The PRIMARY purpose of the video is not and has never been used to do RCA judging. The primary purpose was for other teams to see how the team that is earning an award do their work. It is in the spirit of communicating, inspiring, training others to become an RCA team. FIRST has had to implement language that enforces submission of the video.

Glenn, I agree - they really dropped the ball on this on !!! I don’t know what to say. I had the same thoughts in my head when I was standing there.

Chairman’s allows a team to use this year plus the prior two years as part of the submission. I have seen teams go back even further than that. Sometimes it makes sense to do that.

We try to add ONE MAJOR initiative each year and a couple of lesser initiatives each year and hopefully maintain the prior initiatives as ongoing efforts. That way there is a pipeline of fresh stuff. But yes not all teams do that.

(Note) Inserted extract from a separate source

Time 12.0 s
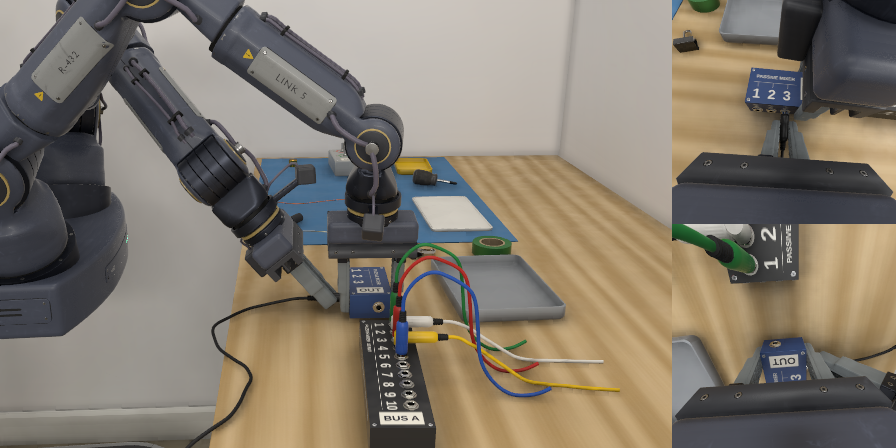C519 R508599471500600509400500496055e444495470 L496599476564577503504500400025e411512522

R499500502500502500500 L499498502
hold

So an RCA teams has to do things consistently over a few years. A CMP CA team has to do it over 5 or even 10 years.

$ 0.02

FIRST needs to stop saying the video is required but doesnt count towards judging.
I dont believe it anyway.

No one can argue that a 3 minute video about your program is more compelling and with greater impact, than a 10 minute presentation with Q&A.

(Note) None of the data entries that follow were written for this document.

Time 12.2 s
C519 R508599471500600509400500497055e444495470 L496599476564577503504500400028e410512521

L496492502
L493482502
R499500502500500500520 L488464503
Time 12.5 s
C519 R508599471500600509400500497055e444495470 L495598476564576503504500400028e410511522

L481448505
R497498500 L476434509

While I think teams may win an RCA without a “good” video at a regional level, it better be “good” at the CMP level. I cant see FIRST showcasing the team earning the “Highest Award” in FIRST with a video that isnt representative of the goals they set forth…whatever that may be.:rolleyes:

I partially agree. I ask all teams that I work with to make up a CA submission even if they know they can’t win. I believe that it is an exercise to keep track of team progress and goal setting.

If the award is not important then they should stop saying that it is the top award in FIRST. If is not important then why celebrate it and strive to win it?

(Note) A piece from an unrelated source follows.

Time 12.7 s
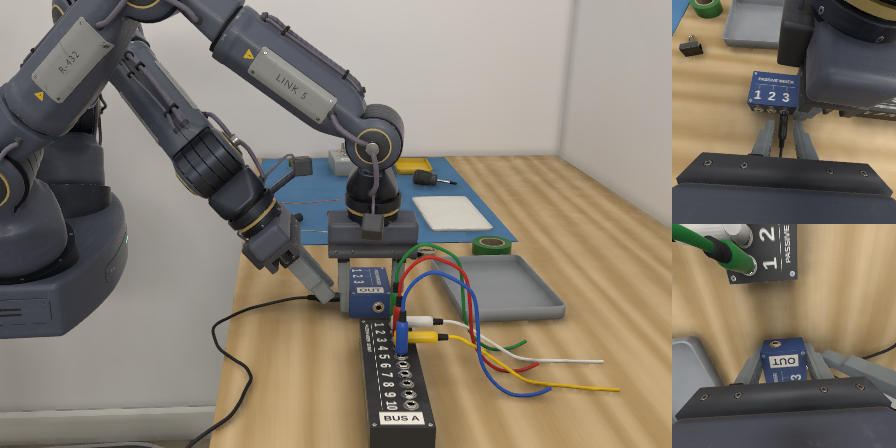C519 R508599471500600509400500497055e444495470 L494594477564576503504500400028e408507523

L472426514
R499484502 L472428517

I don’t agree. I have not done any real survey but I have know RCA judges to say they they don’t and have not watched the video.

I think the RCA teams need to do a video and eventually they will get better at it just like teams get better a building robots. The videos produced this year, at least the sampling I’ve looked at, are substantially better than in the past.

Teams need to learn how to communicate. I’ve got a whole thesis on that subject.

As I said, I don’t necessarily think it’s a bad thing, using old accomplishments. I would prefer to see current accomplishments, though.

I’m going to pick on 1114 here for a minute, just because they’re the perennial RCA team that I have the most experience with.

1114 has won RCAs 6 out of the last 7 years, and they currently have their 2009, 2010, and 2011 Chairman’s videos on their website, and the 2012 one is expected to be posted soon.

If you watch the three videos that are there, there is a TON of re-used footage, and re-used accomplishments. The 2012 video (which I saw at the GTR East regional after they won the RCA with it), has many of the same accomplishments covered.

I would agree that older accomplishments ARE getting smaller mentions as time passes, which I think is the correct approach, though one in specific struck me as kind of odd this year.

1114 is responsible for FLL kits getting into every Niagara district elementary school. That’s a fantastic accomplishment, and one to be proud of for sure. As someone who didn’t know that this accomplishment was actually a couple years old already, Karthik’s speeches, and their 2012 video made it seem to me as though that was an accomplishment this year. I don’t think their intention was to mislead, but I certainly assumed that it was a 2012 accomplishment, until I started watching their older Chairman’s videos. Perhaps such things should be presented with dates or something. I don’t really know, maybe I’m picking on something that is by-and-large a non-issue.

I’m not saying that they don’t continue to do great things, or don’t deserve to be winning RCAs perennially, in fact, I know it to be quite the opposite. They ARE probably the most deserving team in the region. They DO continue to sustain many of the efforts mentioned, and they DO continue to do new and exciting things in the community-at-large. I just don’t like the feeling I get from the videos that seem to make it sound as though certain accomplishments are ‘current’ when they are older, whether or not that interpretation was intentionally easy to make.